Клара замолчала, она не знала всех слов, только эти первые строчки: «Песнь моя летит с мольбою тихо в час ночной. В рощу легкою стопою ты приди, друг мой…» Дальше она не помнила.
– Извините, я дальше не помню, – сказала она.
– Огромное спасибо, – сказал он.
Дверь хлопала, действовала на нервы, и она встала закрыть ее. Снаружи нетерпеливо сигналил Фредди Уильямсон.
– Вам, видимо, нужна пластинка? – спросила она. – У нас есть отличная запись.
– Если вас не затруднит.
– Постараюсь найти, – сказала она. – Только зажгу свет.
Разыскивая пластинку, она еще раз пропела первые такты.
– Сколько в ней нежности, – заговорила она. – Какая-то удивительная нежность… – Вдруг ей показалось, что молодой человек смутился. Он принялся рыться в бумажнике, но она сказала: – Да ладно вам. Заплатите после Рождества, в любой день заплатите.
В ту же минуту дверь открылась, и показался Фредди Уильямсон.
– Что тут происходит? – спросил он. – Магазин давно закрыт. Клара, ну давай живей!
– Иду, – сказала она.
– До свидания, – попрощался молодой человек. – Я вам очень признателен. С праздником вас.
– И вас с праздником, – ответила она.
Ветер успел стихнуть, и звезды на небе были резкими, зелеными; улицу подсушивало, только кое-где еще темнели мокрые пятна.
– Вот хам! – бубнил Фредди Уильямсон. – Наглец чертов!
Он насупился, замолчал и быстро погнал машину к высокому берегу над рекой. Весь декабрь, не переставая, шли дожди, и когда машина выехала наверх, впереди простерлась широкая гладь зимнего паводка, разрезанная на квадраты притопленными живыми изгородями и поблескивающая отражениями зеленых и желтых огней на том берегу.
– Я бы его послал ко всем чертям! – сказал Фредди Уильямсон. – До чего наглый. Просто хам.
– Река разлилась, – сказала Клара. – Замерзнет, на коньках можно будет кататься.
– До чего же нахальные бывают люди, – сказал Фредди Уильямсон. – Черт знает что!

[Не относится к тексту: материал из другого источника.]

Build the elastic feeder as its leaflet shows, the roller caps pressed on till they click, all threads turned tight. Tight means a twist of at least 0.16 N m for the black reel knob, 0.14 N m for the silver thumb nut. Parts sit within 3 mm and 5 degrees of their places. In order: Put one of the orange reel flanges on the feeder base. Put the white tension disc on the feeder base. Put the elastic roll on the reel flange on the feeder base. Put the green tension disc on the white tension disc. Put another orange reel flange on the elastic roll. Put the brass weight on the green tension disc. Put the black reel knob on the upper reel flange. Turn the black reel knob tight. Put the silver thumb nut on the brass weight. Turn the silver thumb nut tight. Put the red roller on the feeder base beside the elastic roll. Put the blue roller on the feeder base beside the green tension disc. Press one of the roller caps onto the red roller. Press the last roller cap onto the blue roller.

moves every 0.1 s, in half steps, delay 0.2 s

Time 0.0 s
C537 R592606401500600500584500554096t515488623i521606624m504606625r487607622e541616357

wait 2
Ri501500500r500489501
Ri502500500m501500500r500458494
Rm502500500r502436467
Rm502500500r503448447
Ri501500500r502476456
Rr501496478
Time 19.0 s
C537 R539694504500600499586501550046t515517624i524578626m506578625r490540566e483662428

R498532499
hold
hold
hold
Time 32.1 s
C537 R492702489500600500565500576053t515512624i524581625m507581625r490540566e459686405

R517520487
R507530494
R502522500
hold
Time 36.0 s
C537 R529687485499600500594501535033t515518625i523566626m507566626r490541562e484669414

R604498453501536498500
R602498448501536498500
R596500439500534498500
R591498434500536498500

Он мрачно повернул на гравийную аллею, ведущую к большому эдвардианскому дому. От колес во все стороны взметнулись сухие, ломкие листья каштанов; по краям обширной лужайки серебрился иней.

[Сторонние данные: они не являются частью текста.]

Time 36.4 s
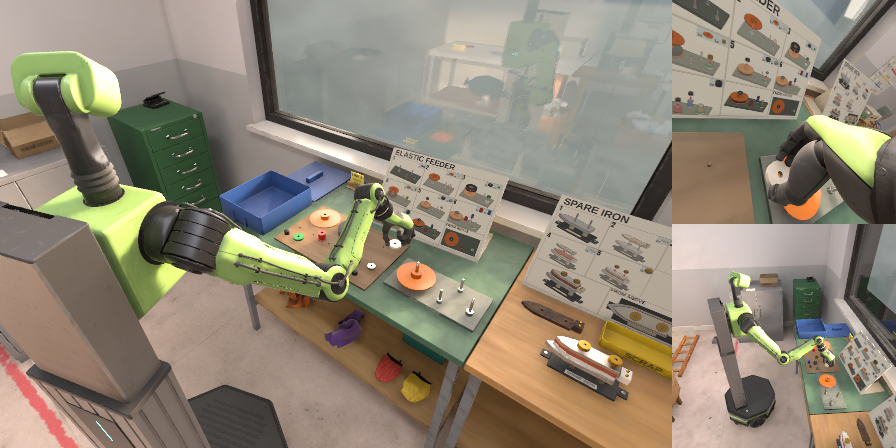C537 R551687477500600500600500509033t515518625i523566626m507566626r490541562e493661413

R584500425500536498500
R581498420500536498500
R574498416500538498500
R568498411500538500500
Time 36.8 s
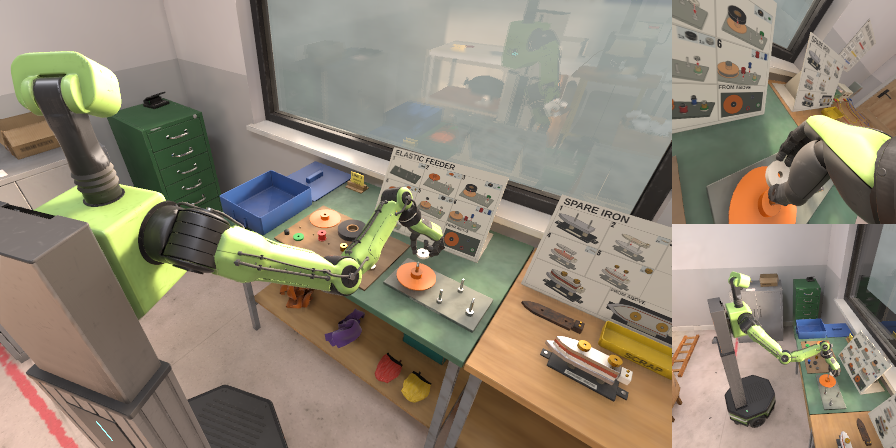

– Еще разочек, пока мы одни, – сказал Фредди Уильямсон и с неуклюжей поспешностью, хотя она и пыталась отвернуться, поймал ее губы, как собака птицу. – Кларочка, голубушка. К черту узду! Рождество ведь.
– Поставь лучше машину, я тебя подожду, – сказала она.
– Твое слово – закон, моя голубушка. Хорошо, что ты приехала.
Она выбралась из автомобиля и немного постояла, глядя вниз, на пойму. Потом нагнулась и тронула ладонями траву. Трава была жесткая, хрусткая, а прихваченные морозцем ветки деревьев и напитанные влагой стебли увядших цветов ярко искрились. В огнях дома, льющихся с той стороны лужайки, искрился пар от ее дыхания. Казалось, что даже внизу, на широко разлившейся воде поблескивает иней, и она почти убедила себя, что река успела чудесно преобразиться, затянувшись сплошной гладью льда.
Так она и стояла, думая о робком и пылком молодом человеке, о его зонтике, о приподнятой шляпе. Песня, которую он не мог вспомнить, снова зазвенела у нее в голове… «Песнь моя летит с мольбою… Ты приди, друг мой…» Но тут, топая ножищами по гравию, подошел Фредди Уильямсон и опять вцепился в нее, словно изголодавшийся пес.
– Еще разочек, пока никого нет, – загудел он. – Разочек, Кларочка. Только один разик, лапушка. Вот так…
В доме вдруг раздались взрывы хохота, будто кто-то – скорее всего, ее сестрица – раздул искорки веселья, которые до этого лишь вырывались из окон.
– Помаленьку разогреваются, – сказал Фредди Уильямсон. – Весело будет.
Под ее ногой хрустнул ледок. Она цеплялась за что-то неуловимое, уплывающее от нее. «Leise flehen meine Lieder. Ты приди, друг мой»… как же там дальше?